10/9/2012 Egypt (Google News)- Thousands of Egyptian protesters marched Tuesday to mark one year since nearly 30 people were killed in a Coptic Christian demonstration that was violently crushed by security forces.
Demonstrators carrying posters of those who died during the violence walked solemnly down a main Cairo thoroughfare in the working class district of Shubra towards Maspero, in the city centre.
Some waved flags, others held posters of officials they want to see put on trial.
Groups of them chanted against Field Marshal Hussein Tantawi, the military ruler who took charge of the country following the uprising that toppled Hosni Mubarak, and whose forces are accused of killing the protesters.

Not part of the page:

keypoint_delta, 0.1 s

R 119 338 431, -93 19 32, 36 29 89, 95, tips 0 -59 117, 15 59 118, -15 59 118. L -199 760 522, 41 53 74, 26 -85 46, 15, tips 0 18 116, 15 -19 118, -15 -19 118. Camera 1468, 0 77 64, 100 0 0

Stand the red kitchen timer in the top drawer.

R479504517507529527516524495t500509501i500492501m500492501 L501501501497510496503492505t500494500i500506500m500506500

“Either we get justice, or we die like them,” they sang.
The march was organised by the Maspero Youth Union, a group of Coptic activists formed in the wake of last year’s deadly protest that left Egypt’s Christian community deeply scarred.
“The only political demand on this day is to seek justice for the martyrs and for the criminals implicated in the massacre be tried,” the group said on Facebook.
Tuesday’s procession followed the route taken a year ago by the Coptic protesters.
On October 9, 2011, thousands of demonstrators marched from Shubra to Maspero to denounce the torching of a church in the southern province of Aswan.
The protest was attacked and violence flared when the army and riot police charged at the protesters, leaving 26 Coptic Christians, one Muslim man and one policeman dead, says Amnesty International.
Graphic videos that were subsequently posted on the Internet showed army vehicles ramming into protesters at high speed.